Эти мысли высказывали вслух. Конечно, не в бою, а потом, когда в землянках коротали дневные часы. Самое же удивительное — политработники, при которых, случалось, возникали эти разговоры, почему-то в ответ только и бросали, что всякому овощу свое время.

С конца октября жили в землянках, подготовленных в начале лета, подготовленных без спешки и поэтому добротно. Отогревались в землянках у печек-буржуек и думали, говорили о том, что ходить в Сталинград с каждым днем становится все труднее и труднее. Из-за морозца, который норовил ледяной коркой покрыть катер, из-за снега, слепящего глаза. Особенно же тяжело, можно сказать невыносимо, плавать стало, когда по Волге сначала редкими и еле заметными островками, а потом почти сплошным потоком пошло сало. Оно не только крало скорость и ухудшало маневренность катеров. Оно забивало приемники забортной воды, и моторы перегревались, при малейшем недогляде могли выйти из строя. Но желание работать на переправах было столь неодолимо, что на некоторых катерах находились добровольцы, ложившиеся на палубу и пальцами выдиравшие ледяное крошево из приемников забортной воды. Гребни волн, срываемые ветром, обрушивались на них, и люди примерзали к палубе, становились похожи на ледяные глыбы, но не уходили с боевого поста, который сами себе выбрали.

19 ноября сала Волга несла сравнительно немного, и лейтенант Манечкин с товарищами вполне терпимо и ночь отработали на переправе, и вернулись на место своей стоянки. Только заглушили мотор, не успели и почувствовать окружающую тишину, как земля задрожала мелко-мелко. В тот же миг яркие сполохи заиграли на серых тучах, нависших над правым берегом Волги, севернее и южнее Сталинграда заиграли.

Чтобы в катерном журнале увиденное зафиксировать предельно точно, лейтенант Манечкин глянул на часы. Было 7 часов 30 минут.

Еще переглядывались, остерегаясь дать волю своей догадке, а тут до них и докатился даже не залп, а мощный рокот, порожденный множеством орудий.
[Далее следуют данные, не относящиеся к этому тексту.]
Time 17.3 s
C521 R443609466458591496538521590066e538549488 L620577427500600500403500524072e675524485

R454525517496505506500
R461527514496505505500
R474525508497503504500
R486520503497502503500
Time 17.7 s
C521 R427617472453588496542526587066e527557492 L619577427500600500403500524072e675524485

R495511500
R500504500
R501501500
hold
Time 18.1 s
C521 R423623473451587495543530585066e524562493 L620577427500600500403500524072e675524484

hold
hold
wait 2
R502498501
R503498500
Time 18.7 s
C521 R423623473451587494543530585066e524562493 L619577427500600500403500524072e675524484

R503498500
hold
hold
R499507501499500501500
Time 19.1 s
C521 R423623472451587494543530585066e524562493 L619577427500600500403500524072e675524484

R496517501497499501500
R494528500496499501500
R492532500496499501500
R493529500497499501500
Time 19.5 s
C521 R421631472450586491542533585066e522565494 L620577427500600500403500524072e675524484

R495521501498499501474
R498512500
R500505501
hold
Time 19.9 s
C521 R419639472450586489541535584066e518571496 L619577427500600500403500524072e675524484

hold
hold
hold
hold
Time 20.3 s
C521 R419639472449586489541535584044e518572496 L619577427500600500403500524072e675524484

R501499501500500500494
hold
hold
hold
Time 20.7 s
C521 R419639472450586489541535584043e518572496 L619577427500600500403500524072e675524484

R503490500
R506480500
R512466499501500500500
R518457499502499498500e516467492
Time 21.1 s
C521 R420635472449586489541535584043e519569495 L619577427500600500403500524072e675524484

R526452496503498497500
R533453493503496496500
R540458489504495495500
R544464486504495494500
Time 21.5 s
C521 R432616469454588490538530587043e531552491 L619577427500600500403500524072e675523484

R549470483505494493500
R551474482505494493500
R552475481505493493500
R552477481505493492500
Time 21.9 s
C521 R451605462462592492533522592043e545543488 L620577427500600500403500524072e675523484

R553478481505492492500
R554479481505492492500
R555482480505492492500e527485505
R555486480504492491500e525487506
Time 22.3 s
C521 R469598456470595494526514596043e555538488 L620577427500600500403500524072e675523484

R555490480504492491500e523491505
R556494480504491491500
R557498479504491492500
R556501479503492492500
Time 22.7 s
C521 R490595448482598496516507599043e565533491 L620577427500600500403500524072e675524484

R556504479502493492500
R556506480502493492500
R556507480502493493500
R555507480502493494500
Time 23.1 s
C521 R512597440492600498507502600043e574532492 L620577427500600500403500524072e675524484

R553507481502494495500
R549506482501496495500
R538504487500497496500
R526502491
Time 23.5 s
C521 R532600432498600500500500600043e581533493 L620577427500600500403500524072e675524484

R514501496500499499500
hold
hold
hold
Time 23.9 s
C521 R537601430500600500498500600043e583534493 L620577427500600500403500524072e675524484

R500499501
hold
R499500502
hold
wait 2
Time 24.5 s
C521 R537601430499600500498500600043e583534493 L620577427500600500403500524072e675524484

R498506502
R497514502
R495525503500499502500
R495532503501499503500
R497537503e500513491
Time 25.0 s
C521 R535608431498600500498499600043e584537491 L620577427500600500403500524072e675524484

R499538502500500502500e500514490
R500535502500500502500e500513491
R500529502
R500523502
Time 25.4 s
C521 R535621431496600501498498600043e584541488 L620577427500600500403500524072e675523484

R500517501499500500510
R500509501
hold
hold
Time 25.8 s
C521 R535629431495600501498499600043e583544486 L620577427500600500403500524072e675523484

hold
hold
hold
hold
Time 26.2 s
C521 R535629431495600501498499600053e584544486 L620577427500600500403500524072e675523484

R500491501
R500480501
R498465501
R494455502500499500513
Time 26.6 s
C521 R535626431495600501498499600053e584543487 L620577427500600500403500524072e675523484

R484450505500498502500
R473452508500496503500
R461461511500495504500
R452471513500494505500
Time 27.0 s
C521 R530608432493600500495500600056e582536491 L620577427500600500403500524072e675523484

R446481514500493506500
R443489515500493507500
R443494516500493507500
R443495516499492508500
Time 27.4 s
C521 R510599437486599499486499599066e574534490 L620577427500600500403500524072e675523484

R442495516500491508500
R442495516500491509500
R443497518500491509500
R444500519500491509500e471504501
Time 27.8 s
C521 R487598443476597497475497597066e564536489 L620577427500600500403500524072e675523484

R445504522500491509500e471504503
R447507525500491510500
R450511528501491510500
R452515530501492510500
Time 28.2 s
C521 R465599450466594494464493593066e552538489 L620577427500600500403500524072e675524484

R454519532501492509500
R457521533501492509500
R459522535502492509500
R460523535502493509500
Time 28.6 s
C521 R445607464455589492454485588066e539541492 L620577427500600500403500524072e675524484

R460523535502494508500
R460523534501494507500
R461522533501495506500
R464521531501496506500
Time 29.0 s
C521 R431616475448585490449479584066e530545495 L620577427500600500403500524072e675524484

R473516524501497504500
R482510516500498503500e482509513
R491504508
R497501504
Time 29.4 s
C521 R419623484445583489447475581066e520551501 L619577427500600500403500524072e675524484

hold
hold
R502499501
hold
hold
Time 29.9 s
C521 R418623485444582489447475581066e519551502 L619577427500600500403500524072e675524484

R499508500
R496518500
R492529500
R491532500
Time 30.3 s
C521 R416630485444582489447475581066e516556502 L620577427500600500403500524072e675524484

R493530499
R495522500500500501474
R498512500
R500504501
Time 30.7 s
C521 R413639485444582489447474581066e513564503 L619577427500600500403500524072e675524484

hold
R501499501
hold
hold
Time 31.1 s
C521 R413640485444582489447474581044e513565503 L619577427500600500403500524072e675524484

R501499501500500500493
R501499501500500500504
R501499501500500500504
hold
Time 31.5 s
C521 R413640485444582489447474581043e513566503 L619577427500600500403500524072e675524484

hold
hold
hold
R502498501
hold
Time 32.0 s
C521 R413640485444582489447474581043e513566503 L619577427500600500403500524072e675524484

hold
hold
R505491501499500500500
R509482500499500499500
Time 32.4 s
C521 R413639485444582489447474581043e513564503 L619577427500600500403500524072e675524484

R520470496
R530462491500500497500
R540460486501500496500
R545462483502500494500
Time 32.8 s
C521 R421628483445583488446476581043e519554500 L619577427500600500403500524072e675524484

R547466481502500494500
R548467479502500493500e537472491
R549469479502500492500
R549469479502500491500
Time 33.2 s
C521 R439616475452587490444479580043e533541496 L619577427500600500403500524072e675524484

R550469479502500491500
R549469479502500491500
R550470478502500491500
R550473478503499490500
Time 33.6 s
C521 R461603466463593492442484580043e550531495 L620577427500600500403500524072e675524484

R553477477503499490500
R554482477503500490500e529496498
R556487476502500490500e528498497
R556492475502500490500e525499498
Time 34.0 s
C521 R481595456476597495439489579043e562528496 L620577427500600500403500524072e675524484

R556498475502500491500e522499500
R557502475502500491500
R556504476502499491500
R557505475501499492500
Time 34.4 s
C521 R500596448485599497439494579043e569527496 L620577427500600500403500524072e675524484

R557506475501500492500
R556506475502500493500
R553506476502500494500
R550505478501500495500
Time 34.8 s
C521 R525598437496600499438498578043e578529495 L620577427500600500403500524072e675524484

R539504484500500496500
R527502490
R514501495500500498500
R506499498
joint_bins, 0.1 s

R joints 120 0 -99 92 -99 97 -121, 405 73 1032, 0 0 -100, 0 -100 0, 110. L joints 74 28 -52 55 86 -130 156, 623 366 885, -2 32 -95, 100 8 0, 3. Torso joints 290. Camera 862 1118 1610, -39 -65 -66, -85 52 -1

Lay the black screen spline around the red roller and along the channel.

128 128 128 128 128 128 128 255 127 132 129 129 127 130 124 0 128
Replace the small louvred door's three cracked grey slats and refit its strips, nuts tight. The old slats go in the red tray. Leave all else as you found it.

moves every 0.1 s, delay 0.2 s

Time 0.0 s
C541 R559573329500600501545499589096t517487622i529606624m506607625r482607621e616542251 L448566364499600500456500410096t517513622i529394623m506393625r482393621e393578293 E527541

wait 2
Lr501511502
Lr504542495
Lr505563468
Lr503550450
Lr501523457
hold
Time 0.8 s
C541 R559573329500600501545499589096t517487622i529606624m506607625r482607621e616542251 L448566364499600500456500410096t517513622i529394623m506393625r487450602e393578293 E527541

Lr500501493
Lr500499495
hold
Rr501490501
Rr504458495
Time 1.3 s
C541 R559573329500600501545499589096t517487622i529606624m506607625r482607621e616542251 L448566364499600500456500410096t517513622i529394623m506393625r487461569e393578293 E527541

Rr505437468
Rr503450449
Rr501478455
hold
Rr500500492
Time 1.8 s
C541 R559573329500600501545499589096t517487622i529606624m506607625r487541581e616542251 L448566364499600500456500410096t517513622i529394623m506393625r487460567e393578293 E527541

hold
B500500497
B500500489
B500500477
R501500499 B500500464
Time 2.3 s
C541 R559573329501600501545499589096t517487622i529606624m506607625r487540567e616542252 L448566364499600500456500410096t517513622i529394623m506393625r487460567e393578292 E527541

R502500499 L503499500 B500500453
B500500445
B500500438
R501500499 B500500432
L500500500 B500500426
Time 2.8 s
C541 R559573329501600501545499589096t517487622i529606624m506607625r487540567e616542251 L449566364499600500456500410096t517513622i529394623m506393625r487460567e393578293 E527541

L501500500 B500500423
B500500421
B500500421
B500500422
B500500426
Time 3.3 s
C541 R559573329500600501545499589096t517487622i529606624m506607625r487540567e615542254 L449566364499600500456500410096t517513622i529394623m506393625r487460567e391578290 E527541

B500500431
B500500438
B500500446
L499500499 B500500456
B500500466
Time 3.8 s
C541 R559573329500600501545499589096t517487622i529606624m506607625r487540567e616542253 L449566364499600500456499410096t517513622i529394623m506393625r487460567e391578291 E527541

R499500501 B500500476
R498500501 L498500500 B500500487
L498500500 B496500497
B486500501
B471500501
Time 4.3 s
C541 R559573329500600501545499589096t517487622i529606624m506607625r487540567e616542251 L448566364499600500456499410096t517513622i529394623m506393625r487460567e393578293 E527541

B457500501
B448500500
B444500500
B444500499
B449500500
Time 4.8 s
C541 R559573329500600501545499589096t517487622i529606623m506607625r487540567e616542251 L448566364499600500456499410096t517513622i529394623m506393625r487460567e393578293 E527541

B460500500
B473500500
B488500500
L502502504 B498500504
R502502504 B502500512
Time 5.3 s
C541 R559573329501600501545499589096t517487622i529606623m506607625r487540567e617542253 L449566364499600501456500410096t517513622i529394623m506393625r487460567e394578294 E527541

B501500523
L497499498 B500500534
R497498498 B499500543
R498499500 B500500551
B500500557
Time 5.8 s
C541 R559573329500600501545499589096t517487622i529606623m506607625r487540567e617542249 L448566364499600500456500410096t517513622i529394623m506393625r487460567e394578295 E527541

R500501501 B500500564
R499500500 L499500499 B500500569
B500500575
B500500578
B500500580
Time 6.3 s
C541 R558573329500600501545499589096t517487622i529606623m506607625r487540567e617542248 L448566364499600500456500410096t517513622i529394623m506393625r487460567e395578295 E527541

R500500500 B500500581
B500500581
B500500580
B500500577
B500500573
Потом, когда исчезли последние сомнения, лейтенант Манечкин, дав волю нахлынувшим чувствам, обнял всех матросов поочередно, всех поздравил с началом конца великой битвы. И как-то так, помимо его воли, случилось, что Вера попалась ему на глаза последней. Значит, самой судьбой было определено им, прижавшись друг к другу и оказавшись почему-то в полном одиночестве, простоять несколько дольше, чем было необходимо для официального поздравления.

А еще через час или около того приполз и радостный слух, которому поверили сразу и безоговорочно: войска Юго-Западного и Донского фронтов одновременно начали наступление, с такой силой и неожиданно ударили по линии фашистской обороны, что она кое-где дала трещины; дескать, пройдет еще совсем немного времени, и фашистские вояки попадут в такое окружение, подобного которому пока не зафиксировано мировой историей.

Очень радовались, можно сказать — ликовали, но с наступлением сумерек, как стало уже привычным, снова ушли на переправу. И проработали там всю ночь, хотя по реке не только сало косяками шло, но и отдельные льдинки и даже льдины беловатыми пятнами обозначались.

Вернулись на базу, не успела Вера приготовить общий завтрак — по ушам ударил грохот артиллерийских залпов здесь, на левом берегу Волги, грохот разрывов многих снарядов в городе, там, откуда еще минуту назад стреляли фашисты. А связисты, дежурившие у коммутаторов и на линии, уже шепчут доверительно: перешла в наступление 51-я армия Сталинградского фронта.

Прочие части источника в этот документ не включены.